Finn Kydland - Eu não acredito que o estímulo tenha algum efeito na produção de emprego. Na verdade, ele pode até estar segurando a criação de vagas.
Depois do tombo de 2008 e 2009, a economia vem crescendo em um ritmo muito abaixo da média dos últimos 60 anos. Isso é espantoso. Qual é a prova de que o estímulo funciona?
Meu colega que ganhou o Nobel no mesmo ano [Edward Prescott] afirmou ao "New York Times" que o programa do Fed faz tanto para o emprego como uma dança de chuva indígena produz efeitos para a geração de chuva.

E quais são os riscos dessa dança da chuva do Fed?

Ele é perigoso porque em algum momento o Fed tem de parar de comprar títulos e há um estoque enorme que está parado em bancos em forma de reservas. Eles precisam ser cuidadosos na hora de se livrar desses investimentos.

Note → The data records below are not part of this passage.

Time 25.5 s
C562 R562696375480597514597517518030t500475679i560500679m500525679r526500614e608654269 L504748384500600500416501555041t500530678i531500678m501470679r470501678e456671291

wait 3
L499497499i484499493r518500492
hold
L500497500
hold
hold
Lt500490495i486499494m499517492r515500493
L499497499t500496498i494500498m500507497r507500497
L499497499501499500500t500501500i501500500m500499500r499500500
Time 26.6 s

O único motivo pelo qual os bancos não estão jogando esse dinheiro na economia, o que criaria uma enorme pressão inflacionária, é porque o Fed paga uma taxa um pouco maior que a de mercado.

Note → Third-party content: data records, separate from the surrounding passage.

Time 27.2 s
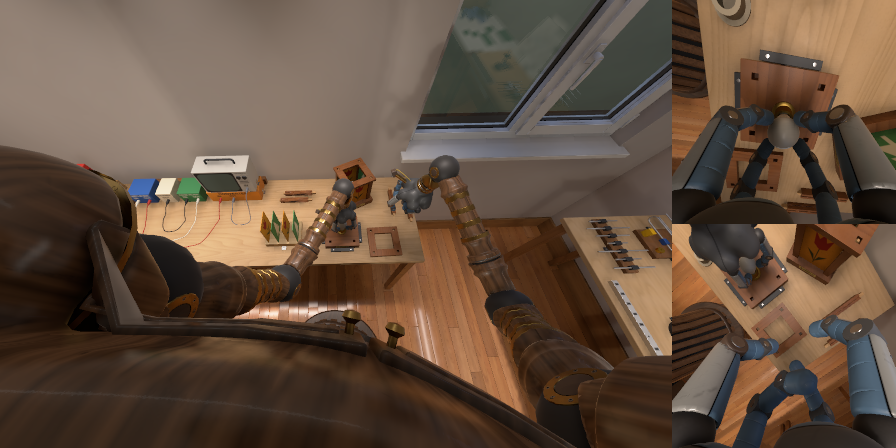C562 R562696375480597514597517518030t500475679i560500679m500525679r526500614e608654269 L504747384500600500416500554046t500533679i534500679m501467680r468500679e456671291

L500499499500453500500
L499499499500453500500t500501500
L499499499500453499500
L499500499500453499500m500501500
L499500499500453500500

O problema na economia americana é que existe muita incerteza sobre a política econômica futura.

Uma empresa precisa projetar o retorno de um investimento em dez anos ou mais, imaginando quais impostos e quais regulações existirão no futuro. No momento, existe uma grande incerteza, fora do normal, sobre o futuro.

Não há motivo para otimismo na economia americana?

Eu acho que há uma série de coisas que podem dar errado. O governo poderia tomar medidas para reduzir essas incertezas, mas não vejo eles fazendo isso de um modo confiável.

Por que não?

Para haver confiança, é preciso mostrar coerência nas suas decisões. Por exemplo, na crise de 2008 eles não mostraram muita coerência. Eles deixaram um banco quebrar, depois não deixaram outro. Fica a dúvida: o que vão fazer depois?

Mas era a administração de George W. Bush.

Mas havia também um Congresso envolvido. O presidente não é tão poderoso.

Marit Hommedal - 11.out.2004/Reuters
O norueguês Finn Kydland, ganhador do Prêmio Nobel de Economia em 2004
O norueguês Finn Kydland, ganhador do Prêmio Nobel de Economia em 2004

Voltando ao tema do estímulo monetário. Se não há provas de que ele produz efeitos sobre o mercado de trabalho, o que explica a queda da taxa de desemprego?

Na verdade, ela deveria estar caindo em um ritmo mais acelerado. Qual é a prova de que a queda se deve ao estímulo, já que a recuperação da economia acontece em um ritmo muito mais lento do que o normal?

Quando faço minhas pesquisas sobre ciclos econômicos, eu presto atenção nos desvios da tendência. Eu acho que é completamente arbitrário dar ênfase a se a economia cresceu ou encolheu em certo período.

Por exemplo, em países com alto crescimento, como o Japão antes dos anos 90, por esse critério, só houve uma recessão, nos anos 70, que durou um trimestre, quando o PIB caiu. Por esse medidor, eles mal tiveram uma recessão, mas eles tiveram ciclos. Ou seja, em uma recessão, a economia cresceu muito menos que a tendência, e, em um boom, muito mais rápido.

Se você pensar desse modo, os Estados Unidos ainda estão em recessão, porque a economia está crescendo abaixo da tendência.

E o que deveria ser feito?

Primeiro, o longo prazo é o que interessa e, por isso, é preciso boas políticas. As empresas estão tão preocupadas porque elas veem o que está acontecendo agora, mas não sabem o que vai passar no futuro.

Por que investir em uma fábrica, o que pode levar dois anos, se correm o risco de o governo fazer algo estúpido?

É por isso que estou tão preocupado. É difícil enxergar como eles [governo] vão conseguir introduzir essa confiança, de que vão agir de modo razoável por um período de ao menos cinco anos.

O senhor fez vários estudos sobre a Argentina, ainda acompanha o país?

Eles são um grande exemplo de política estúpida.

Qual é o principal sintoma de estupidez?

São políticas míopes. É importante dar para as empresas confiança sobre o que você vai fazer no futuro. Mas eles [governo Cristina Kirchner] não fazem isso, prestam atenção no que está acontecendo no curto prazo. Qualquer economista respeitável sabe que não é uma boa ideia, mas eles continuam fazendo isso.